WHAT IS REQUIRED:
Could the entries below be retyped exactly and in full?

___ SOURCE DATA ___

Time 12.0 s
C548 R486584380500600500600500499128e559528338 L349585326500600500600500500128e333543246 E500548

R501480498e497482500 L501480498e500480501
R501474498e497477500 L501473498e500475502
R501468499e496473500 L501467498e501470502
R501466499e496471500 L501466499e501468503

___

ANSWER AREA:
Time 12.0 s
C548 R486584380500600500600500499128e559528338 L349585326500600500600500500128e333543246 E500548

R501480498e497482500 L501480498e500480501
R501474498e497477500 L501473498e500475502
R501468499e496473500 L501467498e501470502
R501466499e496471500 L501466499e501468503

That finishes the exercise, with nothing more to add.